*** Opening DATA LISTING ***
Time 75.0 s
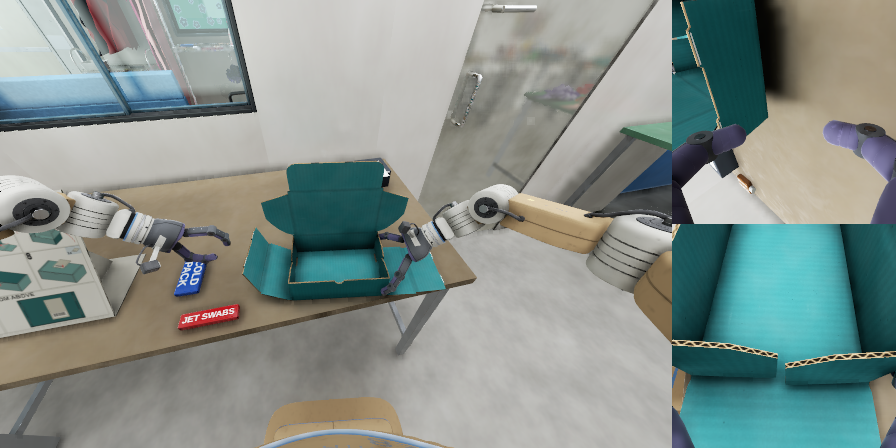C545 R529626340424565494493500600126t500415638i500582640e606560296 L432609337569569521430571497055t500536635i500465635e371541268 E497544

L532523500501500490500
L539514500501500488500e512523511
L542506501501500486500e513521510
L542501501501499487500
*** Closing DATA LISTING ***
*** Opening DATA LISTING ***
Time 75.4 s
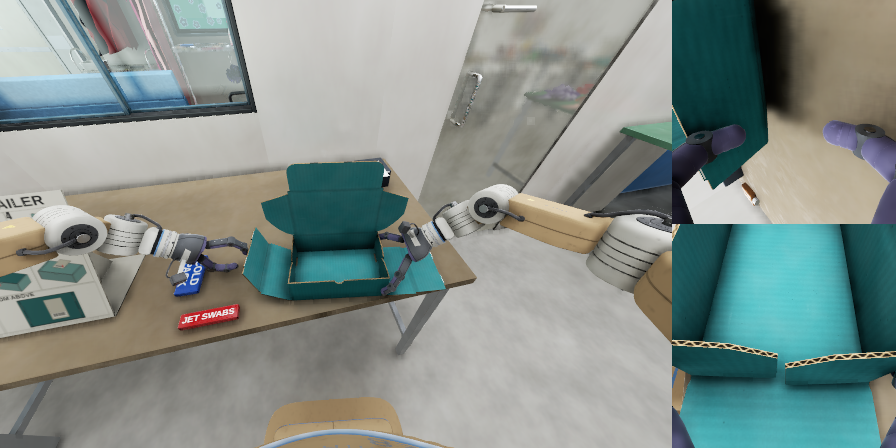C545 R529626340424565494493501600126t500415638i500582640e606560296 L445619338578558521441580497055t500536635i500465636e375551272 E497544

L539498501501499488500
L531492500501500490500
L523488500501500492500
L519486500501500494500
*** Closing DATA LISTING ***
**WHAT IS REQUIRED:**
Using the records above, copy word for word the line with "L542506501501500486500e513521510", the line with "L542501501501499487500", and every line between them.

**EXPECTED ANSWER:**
L542506501501500486500e513521510
L542501501501499487500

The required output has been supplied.